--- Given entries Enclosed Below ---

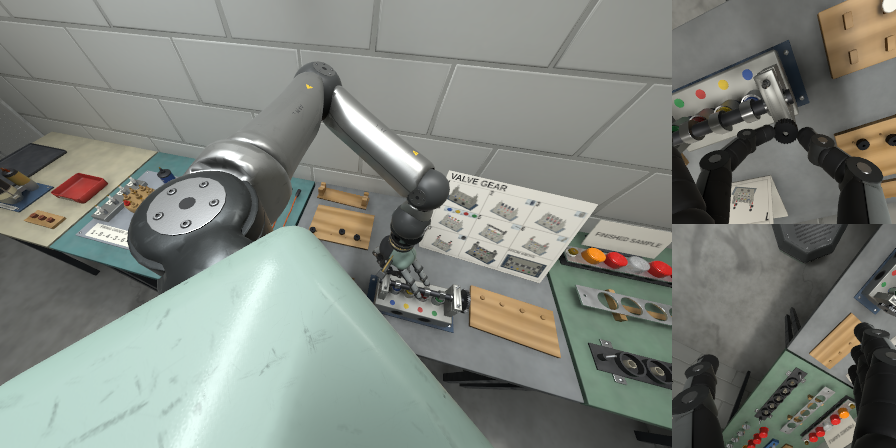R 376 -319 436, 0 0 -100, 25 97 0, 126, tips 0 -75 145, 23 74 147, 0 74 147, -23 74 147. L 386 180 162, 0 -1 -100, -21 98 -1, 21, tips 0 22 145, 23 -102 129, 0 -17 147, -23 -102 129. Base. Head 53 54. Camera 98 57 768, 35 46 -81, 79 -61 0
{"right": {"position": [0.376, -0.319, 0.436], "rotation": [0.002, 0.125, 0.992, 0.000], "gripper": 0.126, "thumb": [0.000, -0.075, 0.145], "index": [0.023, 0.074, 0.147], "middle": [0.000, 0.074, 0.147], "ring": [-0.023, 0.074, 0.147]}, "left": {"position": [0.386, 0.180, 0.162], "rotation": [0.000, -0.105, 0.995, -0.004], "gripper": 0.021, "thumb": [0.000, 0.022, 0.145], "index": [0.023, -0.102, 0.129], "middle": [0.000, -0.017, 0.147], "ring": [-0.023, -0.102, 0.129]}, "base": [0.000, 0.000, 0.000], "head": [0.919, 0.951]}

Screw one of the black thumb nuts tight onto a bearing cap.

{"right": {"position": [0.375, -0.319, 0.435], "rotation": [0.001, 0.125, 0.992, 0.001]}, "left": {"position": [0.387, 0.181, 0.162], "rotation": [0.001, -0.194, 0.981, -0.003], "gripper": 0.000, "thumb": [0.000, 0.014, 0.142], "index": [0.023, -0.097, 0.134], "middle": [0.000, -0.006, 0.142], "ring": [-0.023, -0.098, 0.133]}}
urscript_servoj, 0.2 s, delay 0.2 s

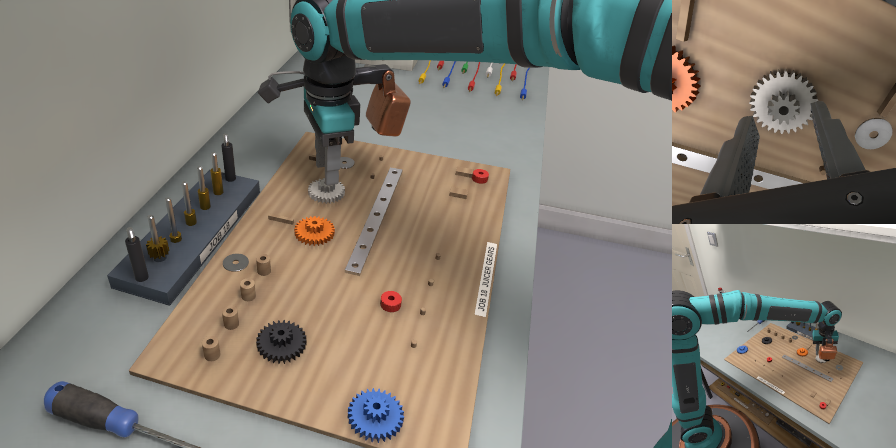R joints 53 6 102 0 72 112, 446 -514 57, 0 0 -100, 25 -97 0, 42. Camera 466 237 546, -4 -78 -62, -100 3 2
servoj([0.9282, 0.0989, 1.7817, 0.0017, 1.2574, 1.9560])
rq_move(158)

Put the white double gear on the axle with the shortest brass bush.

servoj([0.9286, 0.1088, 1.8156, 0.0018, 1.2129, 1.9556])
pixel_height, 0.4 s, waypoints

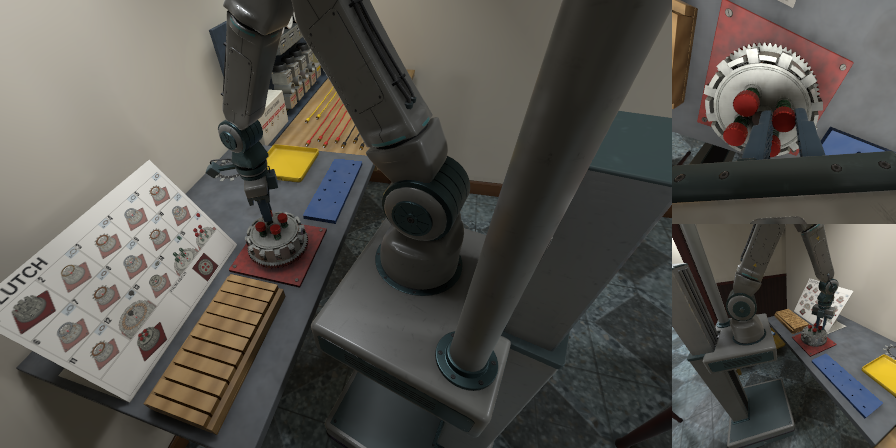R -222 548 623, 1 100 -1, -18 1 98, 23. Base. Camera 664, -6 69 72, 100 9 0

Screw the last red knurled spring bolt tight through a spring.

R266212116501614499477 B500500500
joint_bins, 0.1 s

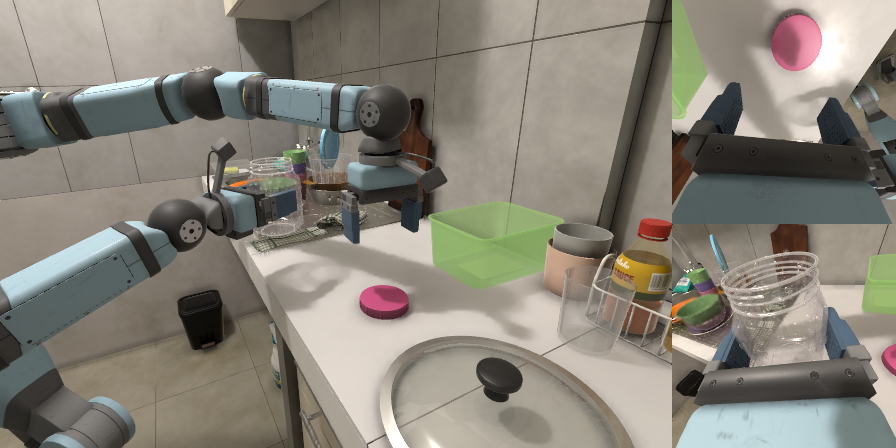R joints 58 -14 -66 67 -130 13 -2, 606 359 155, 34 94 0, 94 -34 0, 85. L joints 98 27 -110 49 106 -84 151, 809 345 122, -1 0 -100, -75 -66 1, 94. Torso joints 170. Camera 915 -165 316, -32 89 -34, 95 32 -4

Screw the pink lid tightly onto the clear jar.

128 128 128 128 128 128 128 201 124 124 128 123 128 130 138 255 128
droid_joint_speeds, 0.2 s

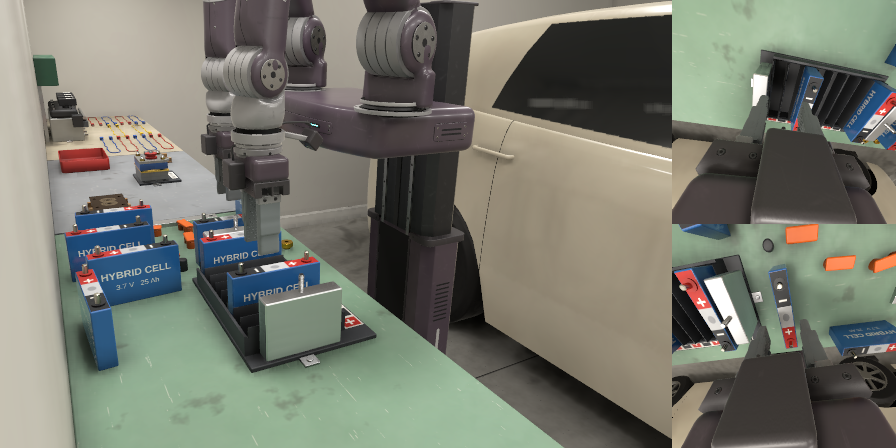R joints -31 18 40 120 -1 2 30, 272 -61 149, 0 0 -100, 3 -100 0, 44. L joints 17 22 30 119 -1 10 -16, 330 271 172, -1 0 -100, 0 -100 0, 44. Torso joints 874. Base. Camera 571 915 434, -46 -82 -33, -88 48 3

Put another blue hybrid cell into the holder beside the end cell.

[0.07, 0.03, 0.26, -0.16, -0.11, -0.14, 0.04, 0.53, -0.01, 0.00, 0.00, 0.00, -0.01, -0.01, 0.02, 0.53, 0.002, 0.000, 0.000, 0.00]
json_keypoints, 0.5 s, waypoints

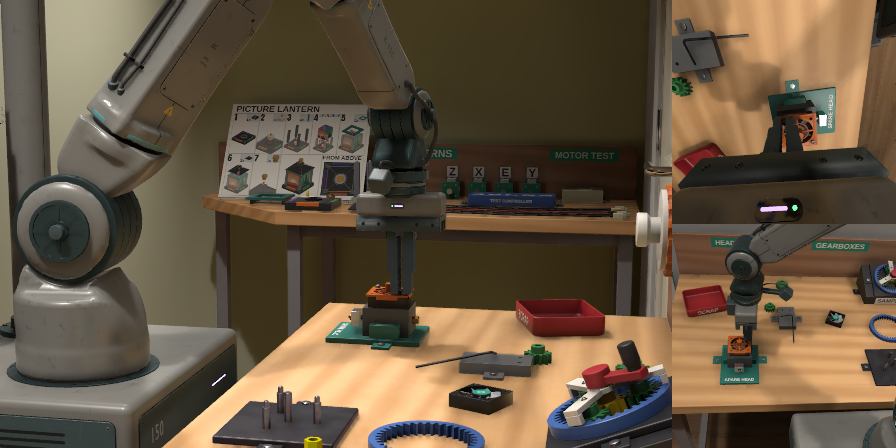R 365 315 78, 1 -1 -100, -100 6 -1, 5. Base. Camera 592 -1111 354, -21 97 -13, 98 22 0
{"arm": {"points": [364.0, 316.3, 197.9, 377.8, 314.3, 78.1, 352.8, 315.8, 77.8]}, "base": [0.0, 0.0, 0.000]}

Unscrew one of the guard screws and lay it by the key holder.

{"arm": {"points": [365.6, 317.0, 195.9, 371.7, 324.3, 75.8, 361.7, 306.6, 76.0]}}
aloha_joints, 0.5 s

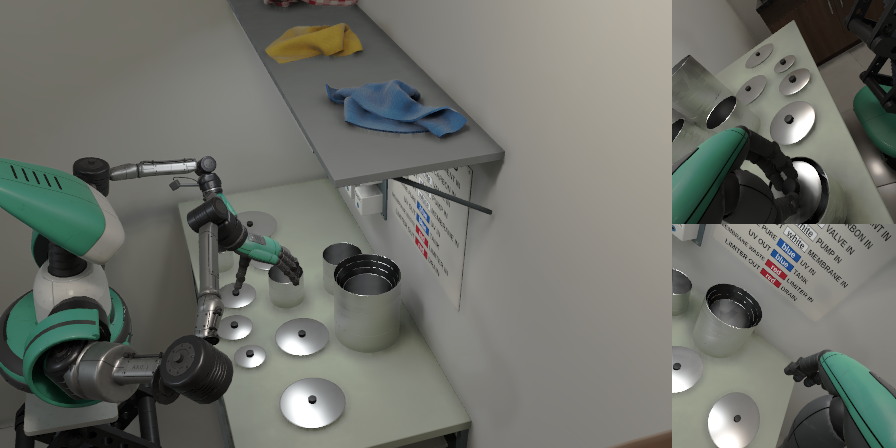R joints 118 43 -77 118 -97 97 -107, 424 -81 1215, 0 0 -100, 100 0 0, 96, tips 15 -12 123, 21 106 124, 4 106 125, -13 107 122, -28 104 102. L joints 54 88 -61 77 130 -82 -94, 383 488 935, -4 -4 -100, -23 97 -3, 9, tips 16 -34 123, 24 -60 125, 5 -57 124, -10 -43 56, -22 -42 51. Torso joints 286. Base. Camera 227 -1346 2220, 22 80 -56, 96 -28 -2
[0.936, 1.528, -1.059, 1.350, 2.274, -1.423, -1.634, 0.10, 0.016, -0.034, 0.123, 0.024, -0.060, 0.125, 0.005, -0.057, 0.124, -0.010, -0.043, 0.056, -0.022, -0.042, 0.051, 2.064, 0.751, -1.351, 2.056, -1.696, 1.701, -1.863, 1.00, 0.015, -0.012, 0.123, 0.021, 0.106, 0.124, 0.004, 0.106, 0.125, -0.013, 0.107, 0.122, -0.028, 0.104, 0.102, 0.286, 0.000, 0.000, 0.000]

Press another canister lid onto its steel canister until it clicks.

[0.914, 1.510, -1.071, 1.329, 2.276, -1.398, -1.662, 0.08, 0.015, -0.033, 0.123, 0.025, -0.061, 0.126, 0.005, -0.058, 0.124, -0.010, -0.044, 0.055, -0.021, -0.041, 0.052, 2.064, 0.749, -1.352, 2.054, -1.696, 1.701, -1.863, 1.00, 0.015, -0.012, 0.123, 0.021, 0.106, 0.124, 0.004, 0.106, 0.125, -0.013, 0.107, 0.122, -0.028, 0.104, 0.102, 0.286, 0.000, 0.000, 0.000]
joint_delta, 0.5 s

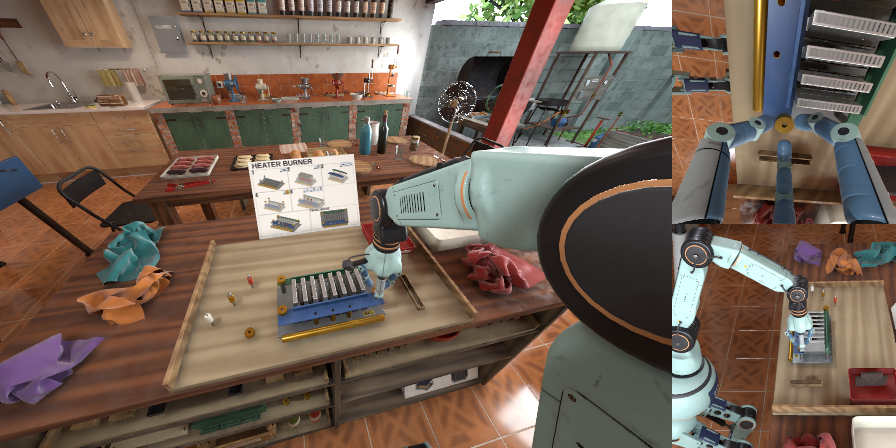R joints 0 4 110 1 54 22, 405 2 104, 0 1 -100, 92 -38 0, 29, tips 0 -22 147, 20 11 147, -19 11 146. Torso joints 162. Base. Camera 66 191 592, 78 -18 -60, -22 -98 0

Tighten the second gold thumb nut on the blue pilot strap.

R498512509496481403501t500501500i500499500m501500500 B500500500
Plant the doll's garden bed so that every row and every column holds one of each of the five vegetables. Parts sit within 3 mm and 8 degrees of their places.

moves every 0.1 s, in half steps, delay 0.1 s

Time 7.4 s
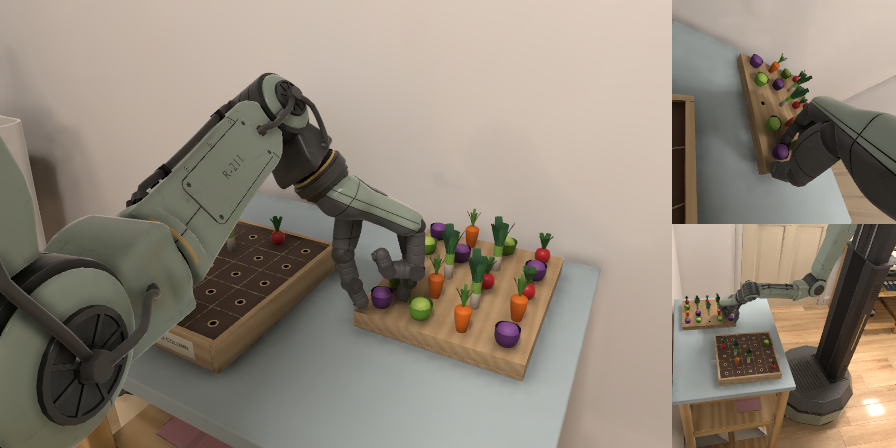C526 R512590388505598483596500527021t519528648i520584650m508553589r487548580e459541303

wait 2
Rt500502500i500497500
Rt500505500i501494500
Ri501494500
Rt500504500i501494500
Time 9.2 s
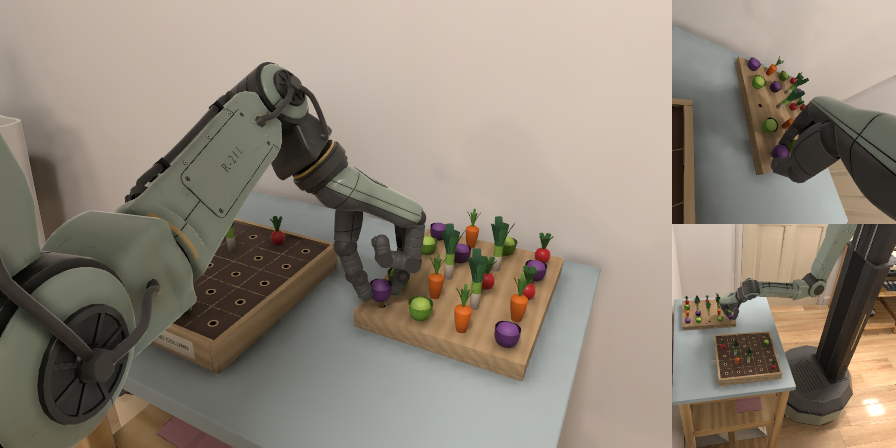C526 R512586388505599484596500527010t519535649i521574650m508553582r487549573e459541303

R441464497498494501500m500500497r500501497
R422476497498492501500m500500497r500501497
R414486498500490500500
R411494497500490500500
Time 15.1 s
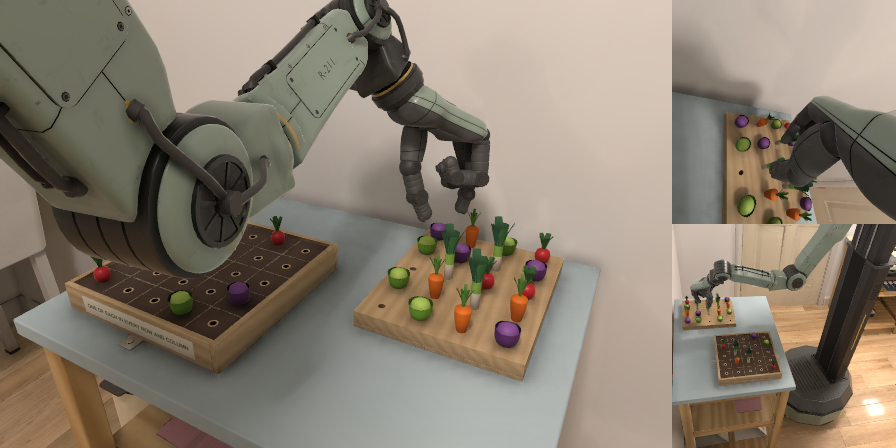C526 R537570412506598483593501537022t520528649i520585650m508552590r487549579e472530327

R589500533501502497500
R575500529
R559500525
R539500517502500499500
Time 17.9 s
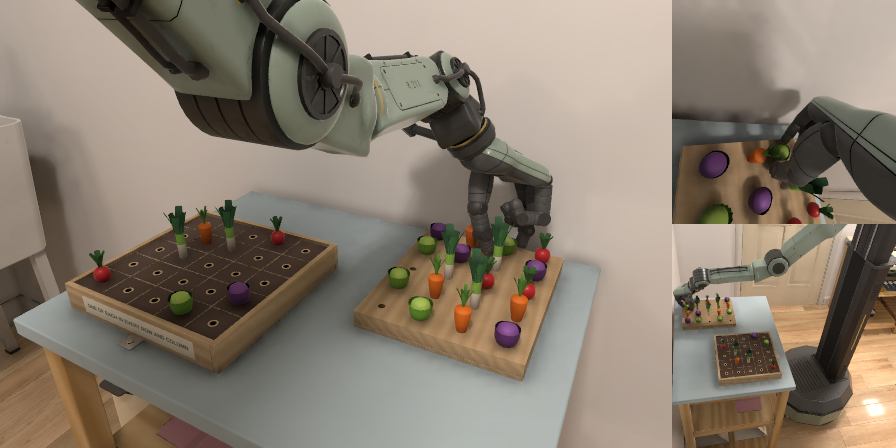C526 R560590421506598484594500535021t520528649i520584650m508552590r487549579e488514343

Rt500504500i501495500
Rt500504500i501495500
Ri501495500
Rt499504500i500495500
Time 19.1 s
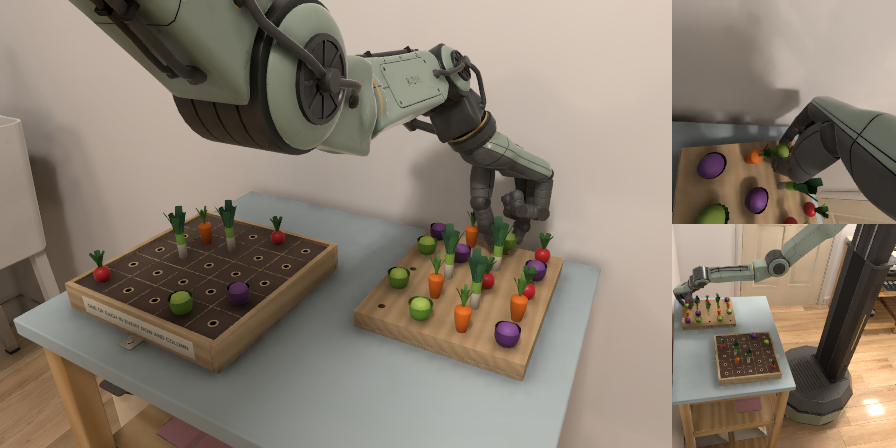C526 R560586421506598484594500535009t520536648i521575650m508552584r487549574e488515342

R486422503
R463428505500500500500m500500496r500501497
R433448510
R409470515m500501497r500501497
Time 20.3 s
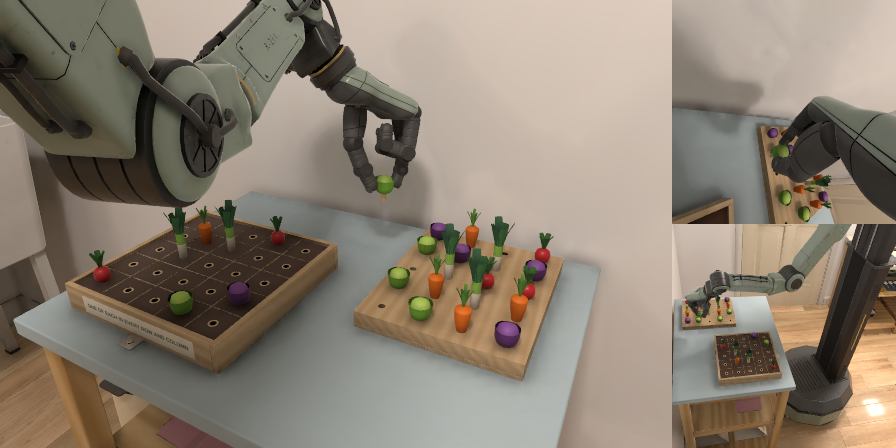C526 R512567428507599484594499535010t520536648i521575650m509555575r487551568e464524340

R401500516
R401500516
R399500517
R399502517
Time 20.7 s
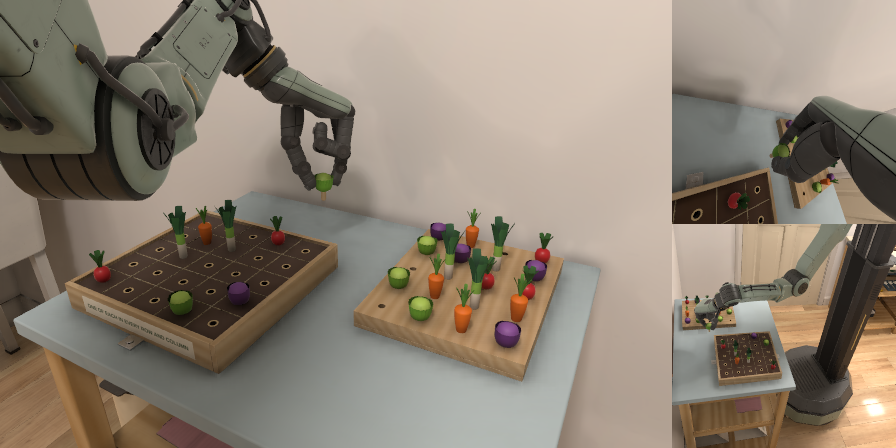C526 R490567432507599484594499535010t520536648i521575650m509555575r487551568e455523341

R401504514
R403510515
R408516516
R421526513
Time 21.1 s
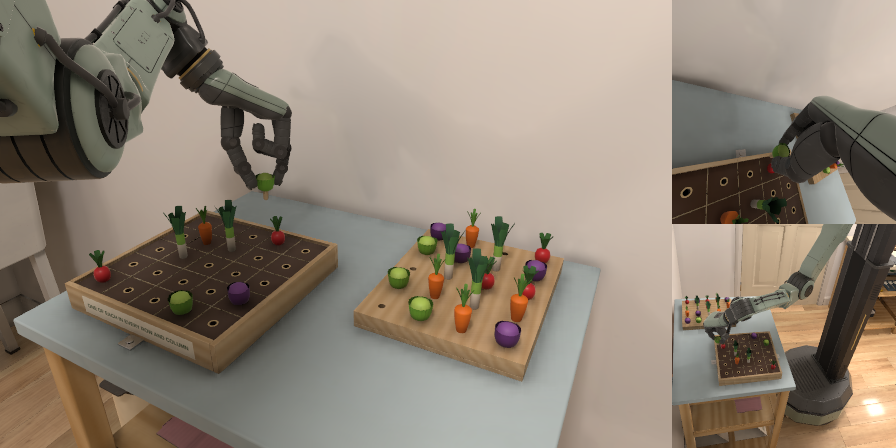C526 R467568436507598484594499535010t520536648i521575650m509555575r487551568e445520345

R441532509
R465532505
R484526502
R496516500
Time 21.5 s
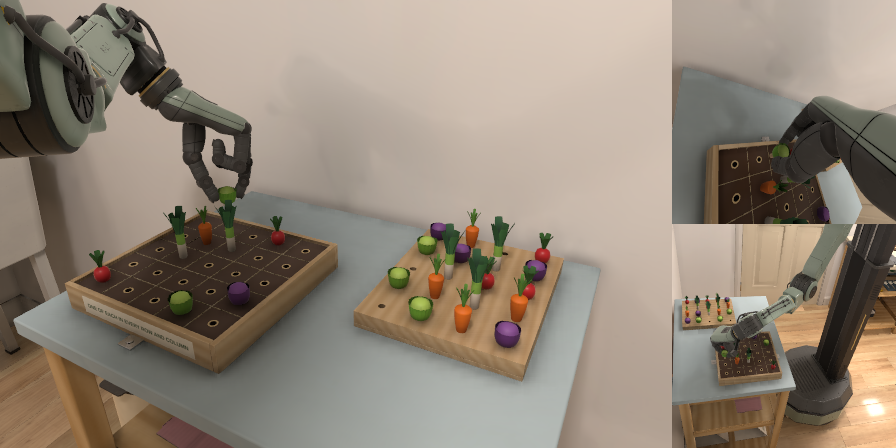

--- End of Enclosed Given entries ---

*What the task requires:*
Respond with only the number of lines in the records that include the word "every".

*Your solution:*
2